Awarded to Professor Anima Anandkumar (EAS)
Fourier Neural Operator for Ultrasonic Brain-Machine Interfaces
Using existing ultrasound neuro-imaging datasets, collected and annotated by the Andersen and Shapiro labs at Caltech. Anandkumar will train a Fourier neural operator, a machine learning technique developed by her lab, to accomplish the job of transferring high frequency sampled ultrasound images to high-quality power doppler output. This project will be the first to incorporate operator learning using high-fidelity spatio-temporal neural data to make real-time functional ultrasound possible.

Headshot Katie Bouman

Awarded to Assistant Professor Katherine Bouman (EAS)

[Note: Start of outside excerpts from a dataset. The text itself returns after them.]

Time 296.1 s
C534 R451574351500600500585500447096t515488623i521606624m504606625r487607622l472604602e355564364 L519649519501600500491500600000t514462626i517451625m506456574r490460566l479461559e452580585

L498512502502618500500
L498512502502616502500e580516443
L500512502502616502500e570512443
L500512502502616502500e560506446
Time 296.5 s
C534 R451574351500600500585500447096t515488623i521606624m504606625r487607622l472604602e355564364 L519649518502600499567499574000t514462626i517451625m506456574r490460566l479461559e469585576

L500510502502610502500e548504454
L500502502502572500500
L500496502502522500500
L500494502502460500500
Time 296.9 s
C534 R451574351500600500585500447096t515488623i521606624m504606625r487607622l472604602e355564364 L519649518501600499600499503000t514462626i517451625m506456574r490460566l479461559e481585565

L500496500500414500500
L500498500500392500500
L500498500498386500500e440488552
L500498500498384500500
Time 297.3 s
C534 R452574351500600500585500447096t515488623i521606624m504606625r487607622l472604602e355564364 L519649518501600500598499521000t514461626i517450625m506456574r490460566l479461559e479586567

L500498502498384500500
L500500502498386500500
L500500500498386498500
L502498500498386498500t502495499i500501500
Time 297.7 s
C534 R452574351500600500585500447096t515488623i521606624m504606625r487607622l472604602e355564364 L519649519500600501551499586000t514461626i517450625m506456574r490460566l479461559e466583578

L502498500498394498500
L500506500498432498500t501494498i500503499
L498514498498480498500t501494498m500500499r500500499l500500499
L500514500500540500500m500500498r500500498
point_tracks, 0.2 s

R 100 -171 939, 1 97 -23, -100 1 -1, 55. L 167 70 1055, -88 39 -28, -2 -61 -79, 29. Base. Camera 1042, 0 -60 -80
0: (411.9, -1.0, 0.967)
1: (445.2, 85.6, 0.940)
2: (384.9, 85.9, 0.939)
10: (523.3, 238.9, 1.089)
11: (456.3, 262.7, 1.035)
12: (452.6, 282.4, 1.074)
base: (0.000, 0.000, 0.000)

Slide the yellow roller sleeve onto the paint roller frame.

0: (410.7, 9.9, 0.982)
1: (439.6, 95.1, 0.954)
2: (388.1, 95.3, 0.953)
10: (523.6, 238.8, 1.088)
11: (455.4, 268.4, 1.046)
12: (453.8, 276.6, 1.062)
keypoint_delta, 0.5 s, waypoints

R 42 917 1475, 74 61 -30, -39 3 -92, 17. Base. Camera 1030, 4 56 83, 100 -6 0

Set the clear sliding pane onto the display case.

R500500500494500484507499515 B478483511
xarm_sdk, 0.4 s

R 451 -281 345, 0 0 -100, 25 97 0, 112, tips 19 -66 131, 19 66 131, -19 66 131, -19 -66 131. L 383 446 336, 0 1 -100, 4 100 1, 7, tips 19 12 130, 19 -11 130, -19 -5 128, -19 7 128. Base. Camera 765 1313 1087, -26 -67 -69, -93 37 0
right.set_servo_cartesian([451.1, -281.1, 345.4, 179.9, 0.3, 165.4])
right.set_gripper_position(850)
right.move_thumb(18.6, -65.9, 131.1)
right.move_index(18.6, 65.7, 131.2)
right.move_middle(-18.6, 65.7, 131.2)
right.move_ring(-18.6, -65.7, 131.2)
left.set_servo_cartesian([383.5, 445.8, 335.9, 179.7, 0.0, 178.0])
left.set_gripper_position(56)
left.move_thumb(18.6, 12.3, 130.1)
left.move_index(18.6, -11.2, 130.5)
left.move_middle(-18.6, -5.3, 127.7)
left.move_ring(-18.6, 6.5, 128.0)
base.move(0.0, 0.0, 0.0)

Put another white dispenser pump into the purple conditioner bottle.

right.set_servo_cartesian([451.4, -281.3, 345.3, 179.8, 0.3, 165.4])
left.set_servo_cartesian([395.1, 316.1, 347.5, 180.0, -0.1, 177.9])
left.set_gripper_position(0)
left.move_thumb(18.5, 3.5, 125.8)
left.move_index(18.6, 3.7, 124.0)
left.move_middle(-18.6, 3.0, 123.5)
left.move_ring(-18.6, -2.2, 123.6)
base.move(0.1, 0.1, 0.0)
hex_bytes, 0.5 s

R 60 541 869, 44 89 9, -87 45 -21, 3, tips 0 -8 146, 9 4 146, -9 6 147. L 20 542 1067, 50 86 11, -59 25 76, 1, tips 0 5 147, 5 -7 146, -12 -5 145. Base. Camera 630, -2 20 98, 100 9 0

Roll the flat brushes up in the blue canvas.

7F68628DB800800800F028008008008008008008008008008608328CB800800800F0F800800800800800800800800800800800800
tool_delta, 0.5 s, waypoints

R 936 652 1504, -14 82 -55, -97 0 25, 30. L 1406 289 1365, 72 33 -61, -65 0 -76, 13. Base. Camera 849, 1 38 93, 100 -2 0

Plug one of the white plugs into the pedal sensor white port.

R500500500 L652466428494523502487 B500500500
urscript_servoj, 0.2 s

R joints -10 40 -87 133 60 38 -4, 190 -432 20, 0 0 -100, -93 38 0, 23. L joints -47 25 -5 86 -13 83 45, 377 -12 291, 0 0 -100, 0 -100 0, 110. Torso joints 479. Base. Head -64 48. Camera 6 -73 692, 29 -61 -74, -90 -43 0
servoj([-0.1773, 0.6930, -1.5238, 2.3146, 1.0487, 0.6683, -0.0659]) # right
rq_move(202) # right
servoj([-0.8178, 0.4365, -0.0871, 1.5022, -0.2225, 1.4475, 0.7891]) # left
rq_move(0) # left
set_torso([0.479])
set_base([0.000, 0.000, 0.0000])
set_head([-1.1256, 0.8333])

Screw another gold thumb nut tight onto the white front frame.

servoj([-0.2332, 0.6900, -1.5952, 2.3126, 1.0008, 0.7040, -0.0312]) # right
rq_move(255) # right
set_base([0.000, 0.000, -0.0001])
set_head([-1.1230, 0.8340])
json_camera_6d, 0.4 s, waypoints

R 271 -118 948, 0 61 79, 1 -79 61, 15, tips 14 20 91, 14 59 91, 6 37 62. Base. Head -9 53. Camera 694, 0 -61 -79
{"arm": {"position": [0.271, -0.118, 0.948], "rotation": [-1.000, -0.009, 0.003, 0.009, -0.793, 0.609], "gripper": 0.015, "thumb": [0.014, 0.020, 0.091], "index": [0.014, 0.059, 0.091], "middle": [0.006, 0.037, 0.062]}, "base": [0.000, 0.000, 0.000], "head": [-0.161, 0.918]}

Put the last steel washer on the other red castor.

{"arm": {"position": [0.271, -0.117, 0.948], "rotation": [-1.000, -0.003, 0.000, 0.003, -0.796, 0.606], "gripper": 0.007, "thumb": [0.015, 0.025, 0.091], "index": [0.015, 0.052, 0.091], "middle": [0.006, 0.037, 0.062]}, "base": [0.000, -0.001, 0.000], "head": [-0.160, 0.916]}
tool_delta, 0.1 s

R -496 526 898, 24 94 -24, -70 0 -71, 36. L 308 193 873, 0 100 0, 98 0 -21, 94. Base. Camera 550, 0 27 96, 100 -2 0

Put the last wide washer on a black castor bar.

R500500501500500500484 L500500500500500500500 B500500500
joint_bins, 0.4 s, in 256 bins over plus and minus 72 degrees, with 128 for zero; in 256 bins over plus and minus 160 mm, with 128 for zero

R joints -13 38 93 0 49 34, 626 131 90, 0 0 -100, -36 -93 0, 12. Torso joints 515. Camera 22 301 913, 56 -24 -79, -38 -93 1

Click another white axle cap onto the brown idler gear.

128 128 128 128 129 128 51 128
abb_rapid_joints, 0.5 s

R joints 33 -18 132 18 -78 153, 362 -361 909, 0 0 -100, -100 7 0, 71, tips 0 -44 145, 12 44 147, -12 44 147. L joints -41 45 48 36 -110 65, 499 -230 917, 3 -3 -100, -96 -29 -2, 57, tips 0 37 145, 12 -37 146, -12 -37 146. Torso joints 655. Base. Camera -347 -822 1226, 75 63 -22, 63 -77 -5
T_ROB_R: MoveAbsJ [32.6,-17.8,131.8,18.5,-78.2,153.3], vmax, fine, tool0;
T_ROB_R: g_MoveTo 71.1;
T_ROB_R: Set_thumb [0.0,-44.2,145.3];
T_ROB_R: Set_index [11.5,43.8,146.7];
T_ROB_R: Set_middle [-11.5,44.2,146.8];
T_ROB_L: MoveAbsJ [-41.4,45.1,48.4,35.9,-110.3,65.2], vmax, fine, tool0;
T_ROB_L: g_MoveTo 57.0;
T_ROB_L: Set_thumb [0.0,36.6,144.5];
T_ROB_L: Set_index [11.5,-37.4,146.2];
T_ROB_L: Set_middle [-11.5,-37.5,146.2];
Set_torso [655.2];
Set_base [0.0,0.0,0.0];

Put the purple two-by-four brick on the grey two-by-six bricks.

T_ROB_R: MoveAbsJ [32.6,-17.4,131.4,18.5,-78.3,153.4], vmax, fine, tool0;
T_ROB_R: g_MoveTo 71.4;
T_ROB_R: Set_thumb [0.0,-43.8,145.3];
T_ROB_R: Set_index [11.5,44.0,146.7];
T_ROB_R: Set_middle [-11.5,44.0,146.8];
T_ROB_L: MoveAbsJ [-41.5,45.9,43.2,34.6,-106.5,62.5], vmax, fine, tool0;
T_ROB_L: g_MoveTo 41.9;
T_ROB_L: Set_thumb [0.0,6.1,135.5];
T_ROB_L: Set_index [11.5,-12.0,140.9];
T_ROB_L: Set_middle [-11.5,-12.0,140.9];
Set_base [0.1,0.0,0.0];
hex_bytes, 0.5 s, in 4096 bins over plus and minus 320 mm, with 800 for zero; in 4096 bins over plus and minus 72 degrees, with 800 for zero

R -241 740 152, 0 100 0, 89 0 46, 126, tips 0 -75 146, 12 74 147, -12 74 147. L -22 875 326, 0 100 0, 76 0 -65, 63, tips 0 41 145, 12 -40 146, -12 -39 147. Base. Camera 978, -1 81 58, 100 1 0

A Probabilistic Framework for Robust Neural Inversion in an Evolving System
In this project Bouman proposes to use statistical modelling techniques to build forward models between observed neural data and behavior. A major problem in brain-machine interfaces that use single neuron population recordings is that of stability. Neurons come and go over time and as a result the decoders need to be constantly recalibrated. By treating this as a statistical model of estimation by neural inversion, this machine learning technique will learn the statistical properties of the forward model over time.